What I think I am doing I am making it more difficult for him to forget the kids which you can see from my stitch he tend to do for months. He says he loves them but does not call them st all. Last call was in May when I travelled . Last time he saw him was a 15 months ago.

I don’t know if he still has his job or not ... just feel like he is lost. But he is communicating with the kids daily now since I started emails so for both of them that is good. He is reading my emails and that is also good. As to the hey friend , not being a martyr, but least of my worries at the moment things have been broken between us long time ago. Note that my emails are sent as hi friend . And signed by friend.

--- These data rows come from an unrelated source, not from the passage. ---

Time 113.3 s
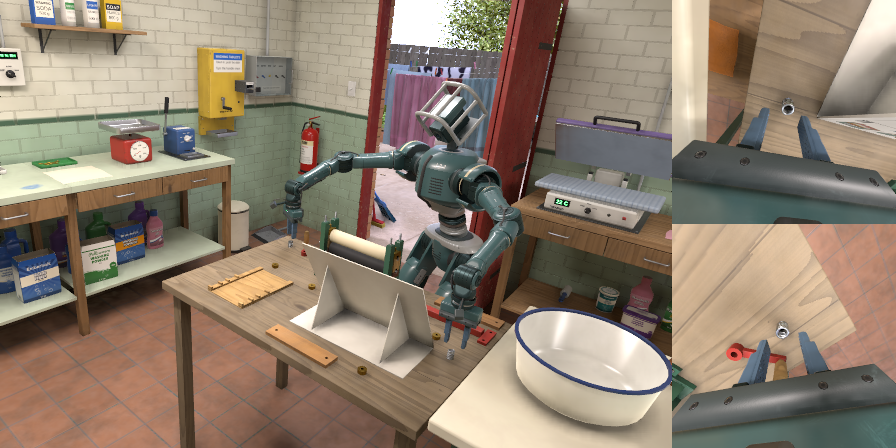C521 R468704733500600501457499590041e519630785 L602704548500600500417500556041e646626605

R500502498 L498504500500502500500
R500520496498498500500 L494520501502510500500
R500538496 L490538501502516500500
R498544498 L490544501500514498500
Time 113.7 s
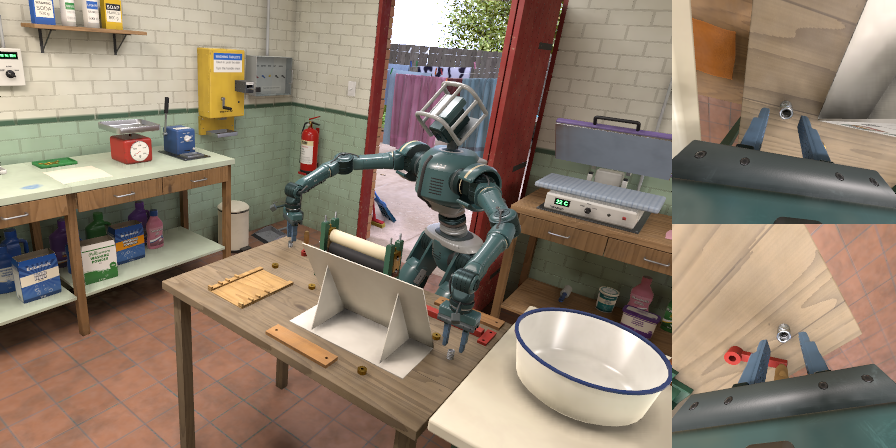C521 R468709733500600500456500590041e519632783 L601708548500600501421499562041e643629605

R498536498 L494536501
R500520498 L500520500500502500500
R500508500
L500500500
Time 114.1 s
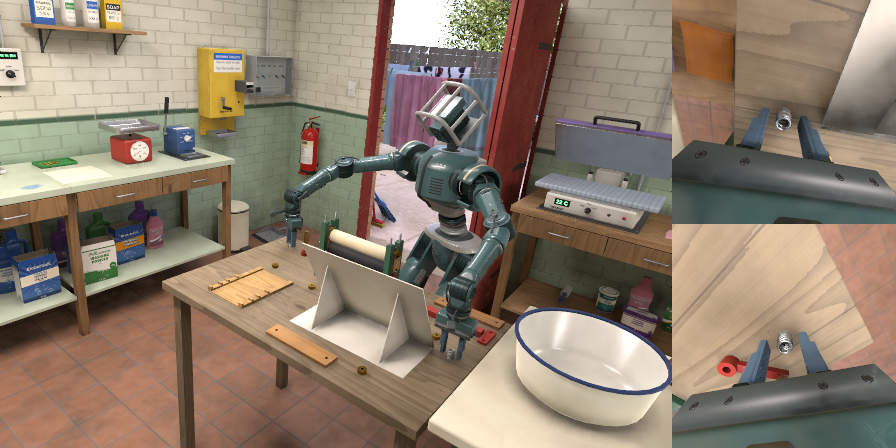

I might bewrong and should have left him to face all his Demons on his own. I am just giving him a small rope to the kids... he will still need to do the job and pull himself up if he wants to take it.

You might think he doesn’t deserve that, we might be so angry with them, we might wish they try harder and more sincere but the reality is they will never do it our way or what we dream of . I find it better to drop all expectation and live everyday on its own and make sure I try to make it a good day for me and everyone arround me.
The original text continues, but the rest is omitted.